Operating expenses were $32.3 million, or 25.7 percent of net sales, for the third quarter of 2023 compared to $40.3 million, or 27.3 percent of net sales, for the same period a year ago. Adjusted operating expenses were $30.7 million in the current year period compared to adjusted operating expenses of $39.5 million in the year-ago period. The decrease in operating expenses was driven primarily by a decrease in outbound freight expenses and other variable expenses associated with lower sales and improved distribution center efficiencies compared with the year-ago period. As a percentage of adjusted net sales, adjusted operating expenses improved 290 basis points to 24.5 percent in the third quarter of 2023 compared with 27.4 percent in the year-ago period.
Income from operations for the third quarter of 2023 was $14.3 million, or 11.4 percent of net sales, compared to $11.6 million, or 7.9 percent of net sales for the same period a year ago. Adjusted operating income for the third quarter of 2023 was $15.8 million, or 12.6 percent of adjusted net sales, compared to adjusted operating income of $11.3 million, or 7.9 percent of adjusted net sales a year ago.
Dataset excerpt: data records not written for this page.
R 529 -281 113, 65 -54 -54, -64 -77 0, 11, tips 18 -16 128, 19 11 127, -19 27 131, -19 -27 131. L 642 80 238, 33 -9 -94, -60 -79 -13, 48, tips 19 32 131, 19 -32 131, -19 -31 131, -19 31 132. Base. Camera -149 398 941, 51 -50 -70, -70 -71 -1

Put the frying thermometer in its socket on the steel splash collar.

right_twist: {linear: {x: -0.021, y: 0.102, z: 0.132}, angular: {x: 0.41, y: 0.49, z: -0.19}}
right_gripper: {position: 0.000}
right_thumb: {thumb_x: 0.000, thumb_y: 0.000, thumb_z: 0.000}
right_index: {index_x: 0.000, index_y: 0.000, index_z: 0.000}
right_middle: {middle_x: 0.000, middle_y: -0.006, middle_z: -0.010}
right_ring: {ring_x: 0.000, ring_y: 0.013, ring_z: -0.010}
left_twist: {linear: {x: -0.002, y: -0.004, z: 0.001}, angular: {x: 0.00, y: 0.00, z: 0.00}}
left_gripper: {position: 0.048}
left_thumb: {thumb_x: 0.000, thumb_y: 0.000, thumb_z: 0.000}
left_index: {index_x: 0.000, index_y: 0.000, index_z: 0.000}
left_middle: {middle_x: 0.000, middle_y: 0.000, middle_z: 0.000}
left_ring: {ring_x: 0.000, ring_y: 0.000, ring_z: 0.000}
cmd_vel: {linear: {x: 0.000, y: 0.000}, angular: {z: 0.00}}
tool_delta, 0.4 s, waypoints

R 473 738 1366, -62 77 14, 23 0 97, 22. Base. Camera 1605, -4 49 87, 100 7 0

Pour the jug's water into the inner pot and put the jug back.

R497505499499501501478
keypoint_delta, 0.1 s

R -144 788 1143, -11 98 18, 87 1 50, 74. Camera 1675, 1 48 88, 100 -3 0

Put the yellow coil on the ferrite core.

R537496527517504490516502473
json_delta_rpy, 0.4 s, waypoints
Interest expense for the third quarter of 2023 was $5.8 million compared with $4.2 million a year ago. The increase reflected increased interest rates on the senior term loan and credit facility.
The company reported third-quarter 2023 net income of $6.8 million, or $0.93 per diluted share, compared to net income of $5.7 million, or $0.77 per diluted share, in the third quarter of 2022. Adjusted net income for the third quarter of 2023 was $8.0 million, or $1.09 per diluted share, compared to adjusted net income of $5.5 million, or $0.74 per diluted share in the year-ago period.
Balance Sheet Review
Cash and cash equivalents were $4.2 million at September 30, 2023 compared to $7.3 million on the same date a year ago.
Total debt at September 30, 2023 was $213.9 million consisting of $88.6 million on our senior term loan and $127.4 million of borrowings under the company’s senior secured asset-backed credit facility. Compared with September 30, 2022 and December 31, 2022, total debt at September 30, 2023 was down 24.9 percent and 16.7 percent, respectively.
Inventories at September 30, 2023 were $194.7 million, down 26.5 percent compared to $265.1 million on the same date a year ago and down 17.3 percent compared with $235.4 million at December 31, 2022.